The persistence of soil microbes: Active community composition and capability to respond to litter addition after 10-years of no-inputs

Background/Question/Methods

It has been speculated that the high microbial diversity found in soils may be due in part to a large inactive-biomass that is able to persist in soils for long periods of time. This persistent microbial fraction may help to buffer the functionality of the soil community during times of low nutrients by providing a reservoir of specialized functions that can be re-activated when conditions improve.  A study was designed to test the hypothesis: Following 10-years of no above- or below- ground inputs from plants, new inputs will stimulate the growth and activity of a persistent microbial community able to break down litter and having a community composition similar to control soils.
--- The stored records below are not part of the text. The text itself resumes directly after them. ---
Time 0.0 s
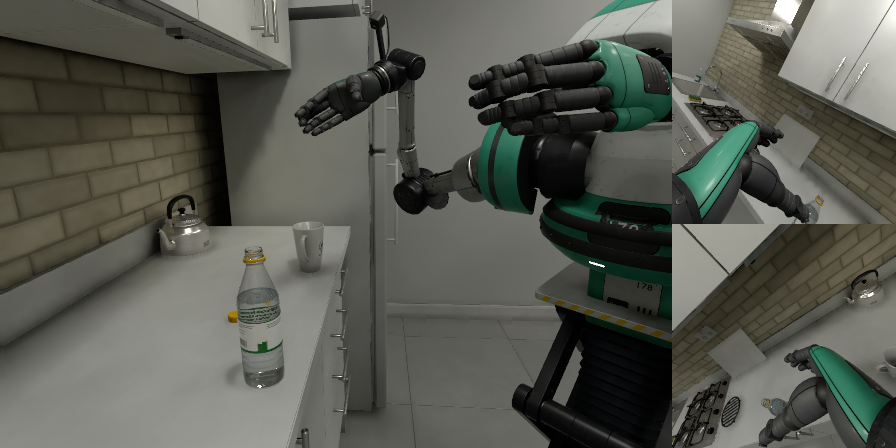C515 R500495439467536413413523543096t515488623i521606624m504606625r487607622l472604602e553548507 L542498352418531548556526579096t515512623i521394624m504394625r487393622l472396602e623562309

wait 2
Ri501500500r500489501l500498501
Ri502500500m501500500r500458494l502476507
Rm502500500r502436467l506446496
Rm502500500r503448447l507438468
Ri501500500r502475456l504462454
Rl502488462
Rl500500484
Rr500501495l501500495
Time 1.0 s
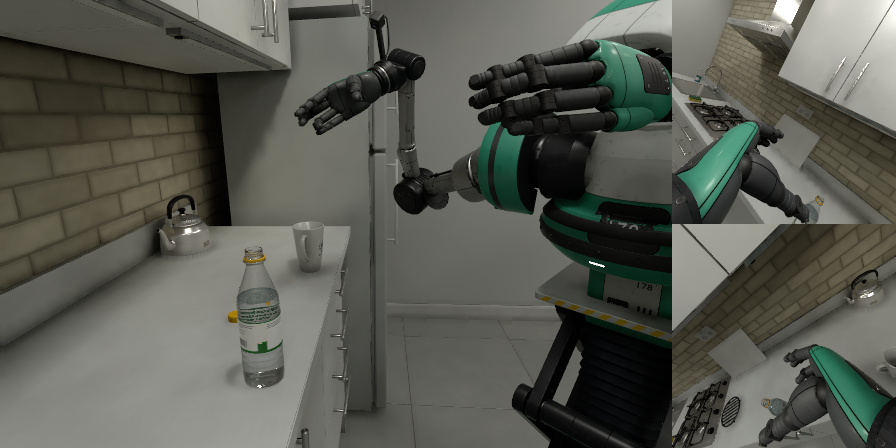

Soils were collected from the HJ Andrews Experimental Forest’s Detrital Input and Removal Treatments (DIRT) from the No-Input plots where all above- and below-ground litter had been excluded for 10 years.  These soils and Control plot soils that had received normal rates of litter additions were used in a microcosm experiment where Douglas-fir (the site’s dominant vegetation) needles were added to soils.  Following additions, microcosms were destructively sampled at Day 3 and Day 151. Soil microbial ribosomal DNA and RNA was extracted and characterized using Q-PCR and 454-pyrosequencing.

Results/Conclusions

Bacterial 16S rDNA gene copy numbers increased from Day 3 to Day 151 in all treatments, but no significant differences were found between soils or treatments.  At Day 3 sampling, 16S rRNA gene copy numbers were significantly higher in Douglas-fir amended soils compared to unamended, but the opposite trend was observed at Day 151. These results suggest a change in the bacterial community during the incubation and are substantiated by pyrosequences of the 16S rRNA.  Analysis of ~108,000 bacterial sequences showed a significant change in the active (RNA-based) community between Day 3 and Day 151.  Interestingly, at Day 3 all soils and treatments were similar, but at Day 151 Control soil with Douglas-fir addition was significantly different from No-Input soil with no amendment, with the other microcosms intermediate. Fungal 28S rDNA was higher in Day 3 compared to Day 151, but 28S rRNA did not vary between times, treatments, or soils. In summary these results show that even after 10 years of exclusion of plant above- and below-ground inputs, active microbial communities remained similar and that the legacy of community composition was well buffered against a dramatic disturbance.